Spark SQL has been announced in March 2014. It officially replaces Shark, which has limited integration with Spark programs. “Spark SQL conveniently blurs the lines between RDDs and relational tables.” In addition to be part of the Spark platform allowing compatibility with the other Spark libraries (MLlib, GraphX, Spark streaming), Spark SQL shows multiple interesting features:
- it supports multiple file formats such as Parquet, Avro, Text, JSON, ORC;
- it supports data stored in HDFS, Apache HBase (see here, showing better performance than Phoenix) and Amazon S3;
- it supports classical Hadoop codecs such as snappy, lzo, gzip;
- it provides security through authentification via the use of a “shared secret” (spark.authenticate=true on YARN, or spark.authenticate.secret on all nodes if not YARN);
- encryption, Spark supports SSL for Akka and HTTP protocols;
- keeping event logs;
- it supports UDFs.
- it supports concurrent queries and manages the allocation of memory to the jobs (it is possible to specify the storage of RDD like in-memory only, disk only or memory and disk;
- it supports caching data in memory using a SchemaRDD columnar format (cacheTable(““))exposing ByteBuffer, it can also use memory-only caching exposing User object;
- it supports nested structures;
Impala is your best choice for interactive BI-like workloads, because Impala queries have proven to have the lowest latency across all other options — especially under concurrent
Hive is still a great choice when low latency/multiuser support is not a requirement, such as for batch processing/ETL. Hive-on-Spark will narrow the time windows needed for such processing, but not to an extent that makes Hive suitable for BI
Spark SQL, lets Spark users selectively use SQL constructs when writing Spark pipelines.

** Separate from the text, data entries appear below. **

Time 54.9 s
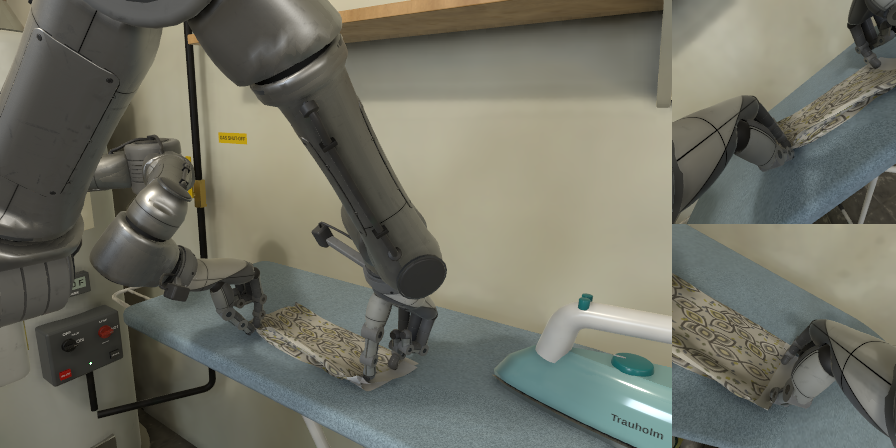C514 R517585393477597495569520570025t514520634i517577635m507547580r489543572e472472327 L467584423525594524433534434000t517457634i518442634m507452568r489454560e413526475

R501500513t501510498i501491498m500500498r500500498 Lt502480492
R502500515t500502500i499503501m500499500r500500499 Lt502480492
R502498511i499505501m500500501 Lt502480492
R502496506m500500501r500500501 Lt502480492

It is not intended to be a general-purpose SQL layer for interactive/exploratory analysis. However, Spark SQL reuses the Hive frontend and metastore, giving you full compatibility with existing Hive data, queries, and UDFs. Spark SQL includes a cost-based optimizer, columnar storage and code generation to make queries fast. At the same time, it scales to thousands of nodes and multi hour queries using the Spark engine, which provides full mid-query fault tolerance. The performance is biggest advantage of Spark SQL.